On the west side of Hancock, there is a boat launch with a small parking area. The launch is located north of Hancock Beach on the west side of M-203.

On the Houghton side of the canal, recreational boats can be launched on to the Portage Canal from the boat ramp that is west of the Portage Lake Lift Bridge. Parking for boat trailers is available under the bridge.

Kayaks can be launched from the wooden dock at Hancock Beach, which is at the west end of the beach. On the Houghton side of the canal, kayaks can be launched from East Houghton Waterfront Park.

Note: when Lake Superior is very rough and producing surging waves, it can produce wavier conditions near the mouth of the Portage Canal.

Fishing

The Keweenaw Waterway, which includes the Portage Canal and Portage Lake, is known for walleye and northern pike.

Fishermen can cast their lines from the boardwalk area at Porvoo Park and from a wooden pier that is west of the Ramada Inn.

The Keweenaw Peninsula features several inland lakes that are good for fishing, such as Lac La Belle, Lake Medora, and Torch Lake.
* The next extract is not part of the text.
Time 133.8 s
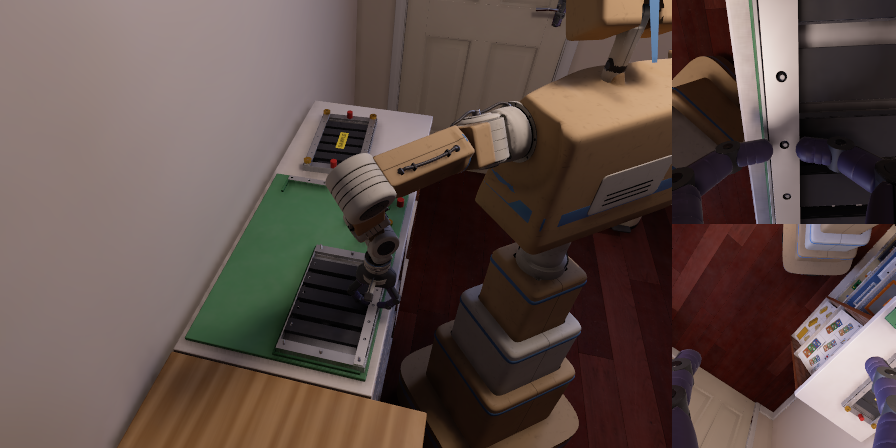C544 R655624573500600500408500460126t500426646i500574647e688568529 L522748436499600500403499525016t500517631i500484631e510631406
Copper Harbor also hosts the annual Copper Harbor Splake Ice Fishing Tournament in March.

A valid fishing license is required to fish on Michigan lakes and waterways, and you can get a Michigan fishing license online at the Michigan DNR E-License web site and at bait shops and sporting goods stores.

Lighthouse

The Keweenaw Upper Entrance Light is located about 10 miles northwest of Hancock at F.J. McLain State Park. The pier light was built in 1950 and serves as a guide for ships on Lake Superior near the mouth of the Portage Canal.

More About Hancock

Hancock is a city full of history. Copper mining played a significant role in the city's past, with the Quincy Mining Company establishing the community in 1859. For more about Hancock's historic places to see and visit, please see the Historic Locations & Attractions page.

The town is proud of its Finnish heritage and hosts the Finnish American Heritage Center and Finlandia University. Porvoo Park, located near the Portage Canal, is named for its sister-city in Finland, Porvoo.
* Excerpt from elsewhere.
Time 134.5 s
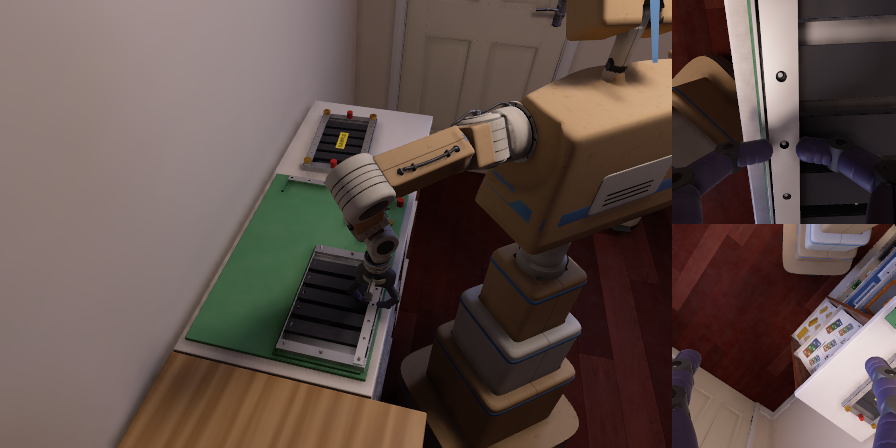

From June through September, the Hancock "Tori" Farmers Market features vegetables, fruit, fresh baked goods, jams, jellies, and crafts near downtown Hancock, west of First United Methodist Church. The market is held from 9 a.m. to 2 p.m. on the grassy area in front of the old middle school on Quincy Street/US-41, which is a one-way street going west.
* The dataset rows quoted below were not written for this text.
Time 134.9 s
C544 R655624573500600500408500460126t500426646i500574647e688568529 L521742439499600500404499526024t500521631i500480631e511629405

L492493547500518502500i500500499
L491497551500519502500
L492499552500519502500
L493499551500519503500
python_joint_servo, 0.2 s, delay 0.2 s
Hancock's downtown area has several stores and family restaurants along Quincy Street/US-41. Just north of downtown on US-41, you can buy groceries at Pat's Foods. You can also find more eateries, shops, and hotels across the Portage Lake Lift Bridge in Houghton.

Best Western and Ramada Inn are the two hotel choices in Hancock. Ramada Inn has a scenic location right on the Portage Canal.

You can also find more eateries, shops, and hotels in nearby Houghton.